Unfortunately, that's not quite the be-all and end-all. In Dr Werfel's simulation, when organisms carrying the 'death gene' die, they turn into resources that other organisms can feast on, whereas the 'immortals' don't leave any resources behind. Since the organisms reproduce by converting the resources around them into offspring, those programmed to die can essentially move around their environment, while the immortal organisms are stuck in place. Ageing experts Dr Axel Kowald and Professor Tom Kirkwood noticed this quirk in their recent article about simulations of programmed death. When Dr Kowald and Professor Kirkwood extended Dr Werfel's simulation to allow organisms to move around regardless of whether or not they carried the gene for programmed death, it seemed that evolution favoured mobility, rather than favouring individuals programmed to die. (Full disclosure: I collaborated with Professor Kirkwood a few years ago.)

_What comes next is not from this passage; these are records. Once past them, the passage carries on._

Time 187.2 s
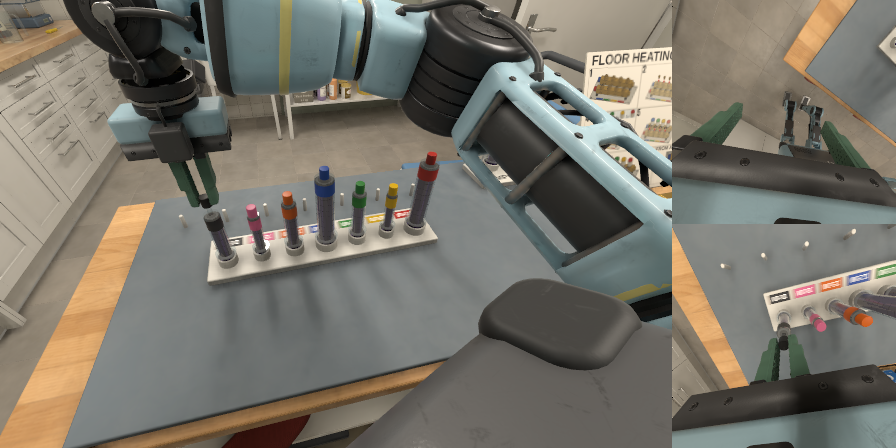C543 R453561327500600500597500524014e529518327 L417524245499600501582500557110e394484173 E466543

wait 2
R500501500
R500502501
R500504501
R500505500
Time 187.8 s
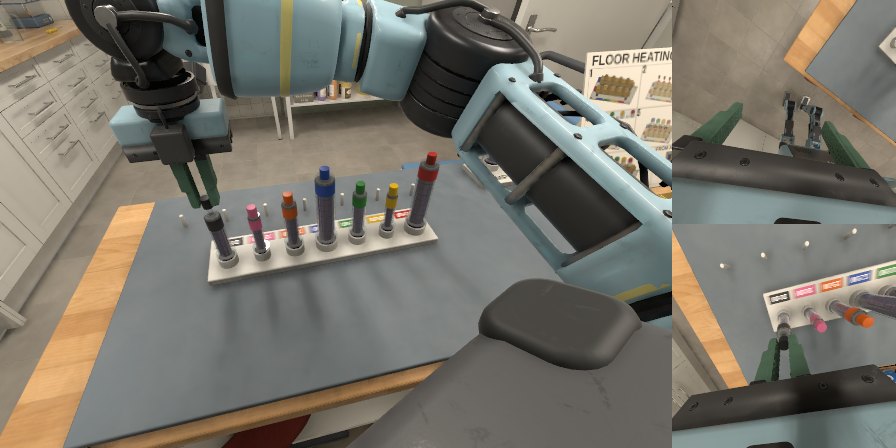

The third guest was Dr Jenny Tullet, a biogerontologist who looks at how roundworms grow old. Dr Tullet has found a gene that she calls the 'master regulator of ageing', which can increase or decrease its lifespan by switching other genes on and off. Dr Tullet made the important point that in 'our quest for longevity', we must also improve the amount of time that people are healthy, not simply allow a longer span in which to suffer. This chimes nicely (read: depressingly) with predictions about our ageing population – namely that, by 2040, one in 12 people will be over 80 years old, and there will be 37 pensioners for every 100 working-age people. Add to this the debates about climate change and overpopulation, and you find a bittersweet future ahead.
While superbly interesting, this episode presented the three lines of research rather uncritically. For example, there is a tension between Dr Werfel's view of evolutionarily programmed death and Dr de Grey's belief we can stop ageing by repairing the damage that occurs as a side effect of living. The former idea suggests that stopping ageing is a matter of finding and tweaking the genes that help damage to accumulate, implying that damage repair would be a fool's errand. On the other hand, if genes that favour ageing don't exist, we run the risk of a lot of misdirected effort. It would also have been good if the programme had tried to link Dr Tullet's research into the genetics of ageing with Dr de Grey's work on how ageing happens.
How to die well and how to cheat death will remain relevant topics. We need to get better not only at dying, but also at accepting that death will eventually become us all. We must come to terms with our limits as much as we attempt to push them. And, for all of Dr de Grey's incredible optimism about what we might achieve in the future, we still find ourselves in a world without Bowie.